CEDC has provided forecasted GDP growth information which has been sourced from the World Economic Outlook Database, October 2008, from the International Monetary Fund.

CEDC is the largest vodka producer in Poland and produces the Absolwent, Zubrowka, Bols and Soplica brands, among others. CEDC currently exports Zubrowka to many markets around the world, including the United States, England, France and Japan. CEDC also produces and distributes Royal Vodka, the top selling vodka in Hungary, and produces Parliament Vodka, the leading premium vodka in Russia.

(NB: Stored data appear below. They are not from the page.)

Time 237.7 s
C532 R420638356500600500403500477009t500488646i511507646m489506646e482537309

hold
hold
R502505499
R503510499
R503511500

CEDC also is the leading national distributor of alcoholic beverages in Poland by value, and a leading importer of alcoholic beverages in Poland and Hungary. In Poland, CEDC imports many of the world’s leading brands, including brands such as Carlo Rossi Wines, Concha y Toro wines, Metaxa Brandy, Remy Martin Cognac, Guinness, Sutter Home wines, Grant’s Whisky, Jagermeister, E&J Gallo, Jim Beam Bourbon, Sierra Tequila, Teacher’s Whisky, Campari, Cinzano, Skyy Vodka and Old Smuggler.

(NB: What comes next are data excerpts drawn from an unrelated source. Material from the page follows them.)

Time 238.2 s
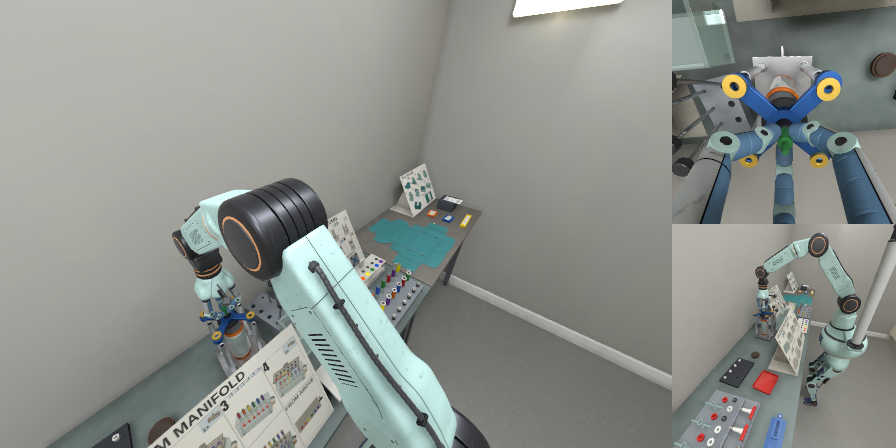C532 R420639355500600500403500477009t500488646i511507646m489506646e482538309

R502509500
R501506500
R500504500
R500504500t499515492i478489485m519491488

This press release contains forward-looking statements within the meaning of the Private Securities Litigation Reform Act of 1995. Forward-looking statements involve known and unknown risks and uncertainties that may cause the actual results, performance or achievements of CEDC to be materially different from any future results,


performance or achievements expressed or implied by forward-looking statements. Investors are cautioned that forward-looking statements are not guarantees of future performance and that undue reliance should not be placed on such statements. CEDC undertakes no obligation to publicly update or revise any forward-looking statements or to make any other forward-looking statements, whether as a result of new information, future events or otherwise, unless required to do so by the securities laws. Investors are referred to the full discussion of risks and uncertainties included in CEDC’s Form 10-K for the fiscal year ended December 31, 2007, and in other documents filed by CEDC with the Securities and Exchange Commission.

Contact:

Jim Archbold,

Investor Relations Officer

Central European Distribution Corporation

610-660-7817


CENTRAL EUROPEAN DISTRIBUTION CORPORATION

UNAUDITED RECONCILIATION OF NON-GAAP MEASURES

(in thousands, except share and per share information)

 

Full Year Guidance, 12 Months Ending December 31,

   2008  

Range for GAAP Fully Diluted Earnings per Share

   $ 3.42  
   $ 3.62  
        

A. Foreign exchange impact related to outstanding Senior Notes

     (0.76 )

B. Other acquisition related costs

     0.02  

C. Cost associated with early retirement of debt

     0.01  

D. Impact of expensing stock options

     0.03  

E. Other non-recurring items

     0.03  
        

Range for Comparable non-GAAP Fully Diluted Earnings per Share

   $ 2.75  
   $ 2.95  

Comparable measures are provided as additional information as management believes this information provides investors with better insight on underlying business trends and results in order to evaluate ongoing financial performance. Descriptions of these items are presented below:

 

A. Represents the net after tax impact of the foreign currency revaluation related to our Senior Secured Notes and Senior Convertible Notes as these borrowings have been pushed down to entities that have the Polish Zloty as the functional currency. The impact of foreign exchange revaluation will change, which may have a material effect on our financial results.

 

B. Represents pre-acquisition financing costs related to the Parliament acquisition in 2008.

 

C. Represents the net after tax costs associated with retirement of $14 million of the Senior Secured Notes in 2008.

 

D. On January 1, 2006 CEDC adopted SFAS 123(R) and began to expense stock options. This amount represents the net after tax impact of the expensing of stock options.

 

E.

On June 30, 2008, CEDC terminated operations of the German import business acquired as part of the Parliament acquisition and in July 2008, moved all German import operations to a 3rd party importer. The $1.461 million represents the net loss incurred by the discontinued operation for the 3 months ended June 30, 2008.